Все это, однако, не поколебало моего общего идеализма и общей веры в систему. Какие бы удары ни сыпались, у ме­ня не возникало и тени сомнения в правоте целого. Я был по-прежнему честным комсомольцем, готовым на все ради страны. Я был враждебен Западу. Когда в 1950 году началась Корейская война, я страшно радовался успехам Северной Ко­реи. Как в свое время в Павлодаре, я тщательно следил за военными действиями. В то время, как расистская система всячески издевалась надо мной и пыталась сломать меня как личность, я расстраивался от того, что все еще не взят Пу­сан. Когда американцы высадили десант и отрезали северокорейскую армию, начав стремительное продвижение на се­вер, я воспринял это как личное несчастье. Велика была моя радость, когда я узнал о китайском контрнаступлении.

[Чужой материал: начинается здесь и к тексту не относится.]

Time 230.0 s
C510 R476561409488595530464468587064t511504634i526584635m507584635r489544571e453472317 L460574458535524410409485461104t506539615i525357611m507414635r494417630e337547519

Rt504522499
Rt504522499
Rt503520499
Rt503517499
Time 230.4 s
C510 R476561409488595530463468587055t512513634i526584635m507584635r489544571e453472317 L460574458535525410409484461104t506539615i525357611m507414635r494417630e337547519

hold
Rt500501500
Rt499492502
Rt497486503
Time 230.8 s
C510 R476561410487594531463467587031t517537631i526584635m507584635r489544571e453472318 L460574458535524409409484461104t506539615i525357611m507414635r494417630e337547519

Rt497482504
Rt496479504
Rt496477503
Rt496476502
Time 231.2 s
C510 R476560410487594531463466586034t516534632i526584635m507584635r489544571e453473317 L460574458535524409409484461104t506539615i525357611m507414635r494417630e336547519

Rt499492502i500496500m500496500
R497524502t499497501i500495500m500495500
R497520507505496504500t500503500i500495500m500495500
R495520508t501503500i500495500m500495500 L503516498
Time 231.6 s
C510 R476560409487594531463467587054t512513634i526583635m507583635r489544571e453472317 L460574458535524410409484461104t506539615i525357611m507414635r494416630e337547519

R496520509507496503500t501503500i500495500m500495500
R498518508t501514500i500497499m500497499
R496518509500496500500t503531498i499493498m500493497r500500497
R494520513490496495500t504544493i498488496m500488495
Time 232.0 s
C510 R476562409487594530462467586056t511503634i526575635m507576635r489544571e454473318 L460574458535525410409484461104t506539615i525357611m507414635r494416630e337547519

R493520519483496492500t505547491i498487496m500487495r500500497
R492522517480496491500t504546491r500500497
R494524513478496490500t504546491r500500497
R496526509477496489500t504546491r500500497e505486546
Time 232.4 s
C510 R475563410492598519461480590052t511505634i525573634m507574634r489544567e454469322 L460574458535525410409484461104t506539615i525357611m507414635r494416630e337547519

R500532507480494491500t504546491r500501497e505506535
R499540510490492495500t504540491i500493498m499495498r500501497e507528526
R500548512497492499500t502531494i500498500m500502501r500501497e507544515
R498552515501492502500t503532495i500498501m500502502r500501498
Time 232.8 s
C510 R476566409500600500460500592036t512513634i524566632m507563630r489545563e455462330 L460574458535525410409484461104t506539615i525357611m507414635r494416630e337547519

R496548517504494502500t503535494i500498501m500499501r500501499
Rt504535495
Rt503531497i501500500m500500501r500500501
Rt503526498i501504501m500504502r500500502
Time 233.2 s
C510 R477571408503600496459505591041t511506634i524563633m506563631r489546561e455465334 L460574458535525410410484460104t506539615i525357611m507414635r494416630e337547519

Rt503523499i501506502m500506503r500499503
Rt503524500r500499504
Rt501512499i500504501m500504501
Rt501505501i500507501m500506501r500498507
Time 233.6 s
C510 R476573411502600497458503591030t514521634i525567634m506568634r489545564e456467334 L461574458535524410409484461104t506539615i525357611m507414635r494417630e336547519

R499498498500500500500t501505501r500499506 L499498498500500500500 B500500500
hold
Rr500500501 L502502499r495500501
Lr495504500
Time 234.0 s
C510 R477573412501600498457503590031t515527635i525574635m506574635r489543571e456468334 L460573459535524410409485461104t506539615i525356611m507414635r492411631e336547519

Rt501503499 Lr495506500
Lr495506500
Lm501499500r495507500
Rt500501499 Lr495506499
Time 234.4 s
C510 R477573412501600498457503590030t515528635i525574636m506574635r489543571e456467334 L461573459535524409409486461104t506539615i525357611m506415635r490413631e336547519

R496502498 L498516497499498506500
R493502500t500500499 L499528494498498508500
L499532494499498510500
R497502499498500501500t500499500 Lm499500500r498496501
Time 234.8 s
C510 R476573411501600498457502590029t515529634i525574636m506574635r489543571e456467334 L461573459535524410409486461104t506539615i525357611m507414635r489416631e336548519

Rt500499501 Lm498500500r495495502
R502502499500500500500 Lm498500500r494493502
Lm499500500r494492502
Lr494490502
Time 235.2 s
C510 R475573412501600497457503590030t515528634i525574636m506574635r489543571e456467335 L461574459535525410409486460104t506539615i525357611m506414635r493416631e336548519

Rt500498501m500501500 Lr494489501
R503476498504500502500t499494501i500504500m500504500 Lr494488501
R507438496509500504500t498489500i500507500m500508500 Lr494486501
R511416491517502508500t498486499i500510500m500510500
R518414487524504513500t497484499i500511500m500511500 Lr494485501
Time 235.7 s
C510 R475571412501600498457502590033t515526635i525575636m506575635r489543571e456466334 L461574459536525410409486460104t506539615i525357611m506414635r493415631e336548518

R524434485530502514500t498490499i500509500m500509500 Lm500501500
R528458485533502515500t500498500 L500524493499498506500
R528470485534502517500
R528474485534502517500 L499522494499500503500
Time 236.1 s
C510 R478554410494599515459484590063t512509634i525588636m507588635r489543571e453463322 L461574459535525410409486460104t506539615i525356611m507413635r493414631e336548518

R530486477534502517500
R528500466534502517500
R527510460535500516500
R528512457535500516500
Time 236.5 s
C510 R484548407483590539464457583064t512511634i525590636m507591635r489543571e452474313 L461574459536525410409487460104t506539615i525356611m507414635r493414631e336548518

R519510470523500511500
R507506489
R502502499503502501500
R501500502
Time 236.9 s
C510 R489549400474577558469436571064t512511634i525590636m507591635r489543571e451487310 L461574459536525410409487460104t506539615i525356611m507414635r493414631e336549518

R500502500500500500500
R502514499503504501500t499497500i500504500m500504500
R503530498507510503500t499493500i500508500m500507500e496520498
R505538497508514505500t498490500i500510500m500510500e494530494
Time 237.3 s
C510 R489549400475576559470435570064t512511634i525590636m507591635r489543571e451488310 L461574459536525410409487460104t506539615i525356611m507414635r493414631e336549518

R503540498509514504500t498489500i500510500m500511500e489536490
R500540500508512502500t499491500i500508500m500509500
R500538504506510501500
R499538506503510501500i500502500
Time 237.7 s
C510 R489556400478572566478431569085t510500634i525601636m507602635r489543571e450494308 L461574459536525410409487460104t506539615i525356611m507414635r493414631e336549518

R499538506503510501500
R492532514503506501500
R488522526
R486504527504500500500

Уже с 1949 года я видел нарастающую волну антисеми­тизма и не находил ему никакого оправдания. Я надеялся, правда, что это скоро пройдет. По кампании против космо­политов я понял, что Сталин не мог о ней не знать и что он лично допустил ее. Это впервые заронило во мне сомнение в Сталине. Меня стал выводить из себя и его сюрреалистиче­ский культ. Радио было невозможно слушать. Имя Сталина повторялось ежеминутно. Зная историю партии, я не мог вы­носить грубой лжи. Я ушам не верил, слушая пьесу Попова «Семья Ульяновых», где действие кончалось в 1896 году. Да­же согласно официальной биографии Сталина, он начал свою марксистскую деятельность в 1899 году. В конце пьесы по­сланцы со всех концов России приходят к Ленину, чтобы со­общить об успехах рабочего движения. Последним приходит посланец с Кавказа, сообщающий, как и остальные, небыли­цы и заканчивающий свою тираду словами: «А руководит революционным движением на Кавказе товарищ Сталин!» (Иосиф Джугашвили получил партийную кличку «Сталин» только в 1912 году.) Обрадованный волнующим известием, Ленин выкрикивает: «Передайте привет товарищу Сталину!»